But then they stop thinking about architecture. Every module gets the same internal structure, usually some form of layered architecture.
The thing is, Clean Architecture and Vertical Slice Architecture aren't as far apart as people think. Both focus on use cases and maximizing cohesion. Clean Architecture just adds a rule for the direction of dependencies, which often leads to more abstractions and ceremony. My Pragmatic Clean Architecture approach takes a middle ground, and it's quite similar to VSA in nature.
The real question isn't which one is "better". It's where each one shines inside your modular monolith. And the beautiful part is: you can mix and match.
Two Levels of Architecture
There are two architectural decisions you need to make when building a modular monolith:
- Macro architecture - How do you decompose the system into modules? This covers module boundaries, communication patterns, data isolation, public API design, and how modules are deployed.
- Micro architecture - How do you organize code inside each module? This covers folder structure, the direction of dependencies, how you implement use cases, where validation lives, and how you access the database.
Most articles about modular monoliths focus entirely on the macro level.

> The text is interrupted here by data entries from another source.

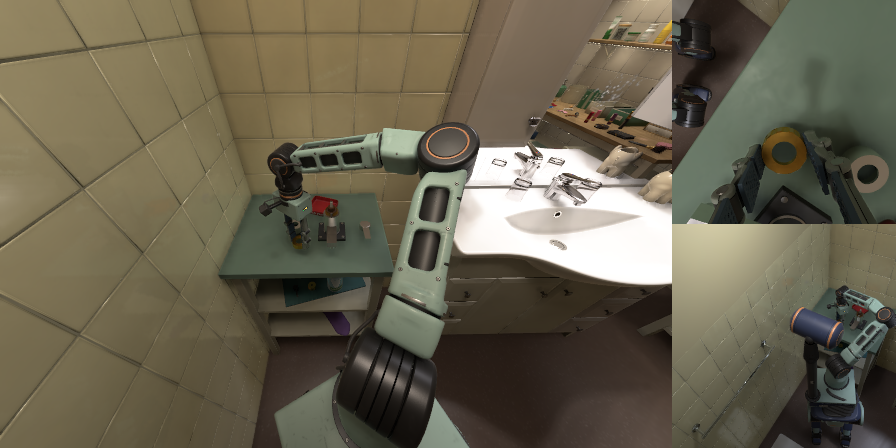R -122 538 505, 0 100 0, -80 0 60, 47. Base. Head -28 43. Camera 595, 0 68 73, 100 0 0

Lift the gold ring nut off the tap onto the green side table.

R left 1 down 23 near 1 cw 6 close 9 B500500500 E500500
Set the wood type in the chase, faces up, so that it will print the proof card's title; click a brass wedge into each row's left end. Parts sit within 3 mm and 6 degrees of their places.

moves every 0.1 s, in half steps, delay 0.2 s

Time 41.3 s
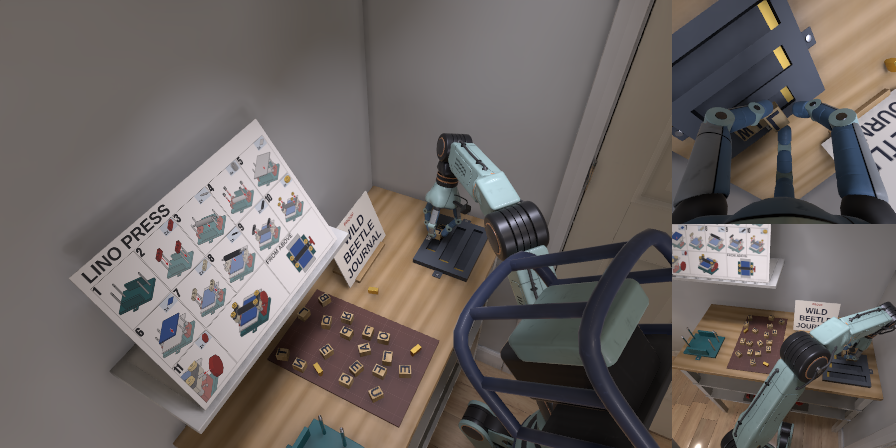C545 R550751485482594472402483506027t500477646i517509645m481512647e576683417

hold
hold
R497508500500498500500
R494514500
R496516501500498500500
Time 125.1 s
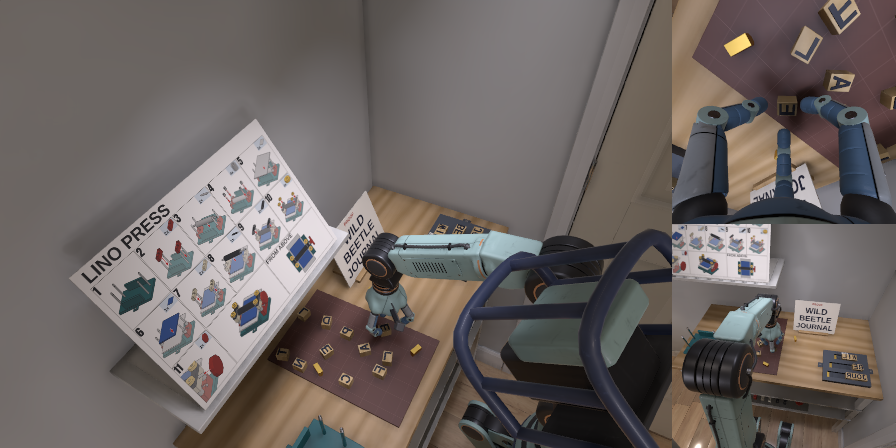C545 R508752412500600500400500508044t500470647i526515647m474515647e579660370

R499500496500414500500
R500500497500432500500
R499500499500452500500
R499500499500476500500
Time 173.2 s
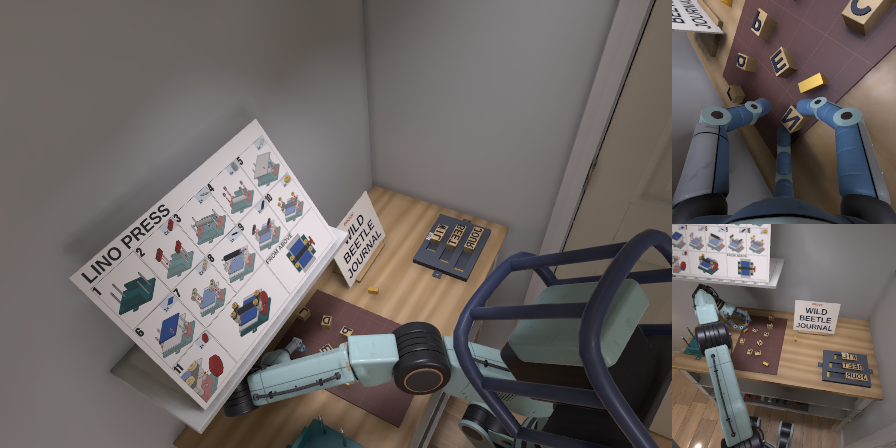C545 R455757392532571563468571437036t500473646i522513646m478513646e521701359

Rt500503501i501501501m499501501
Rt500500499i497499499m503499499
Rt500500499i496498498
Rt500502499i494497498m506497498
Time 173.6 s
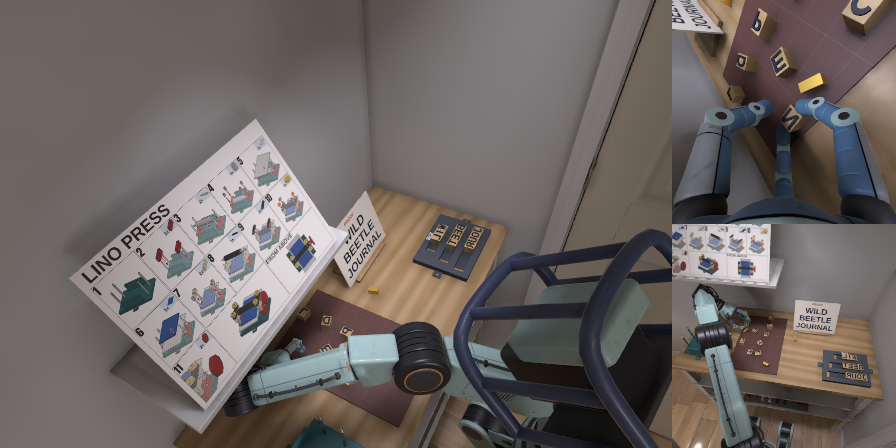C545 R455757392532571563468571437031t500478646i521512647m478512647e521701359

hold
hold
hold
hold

And for good reason. Getting module boundaries wrong is expensive to fix.
But the micro level is equally important. It determines how easy it is to add features, navigate code, and onboard new developers within a module. It's the architecture your team interacts with every day.
The key insight is this:
The macro architecture constrains how modules interact. The micro architecture is a local decision each module can make independently.
Your Ticketing module doesn't have to follow the same internal structure as your Notifications module.
The modular boundary gives you this freedom.
Vertical Slices Are Not Modules
I've seen people conflate vertical slices with modules. On the macro level, a module can look like a "vertical slice" of the business domain. But that analogy breaks down at the application level.
A module is a bounded context. It owns its data, exposes a public API, and encapsulates a business capability. A vertical slice is a feature implementation pattern. It groups the request, handler, validation, and data access for a single use case.
Modules and vertical slices operate at different levels. Modules define the boundaries of the system. Vertical slices organize the code within those boundaries.
Vertical Slices Inside a Module
Vertical Slice Architecture organizes code by feature instead of by technical layer. Each feature is a self-contained unit: request, handler, validation, data access, all in one place.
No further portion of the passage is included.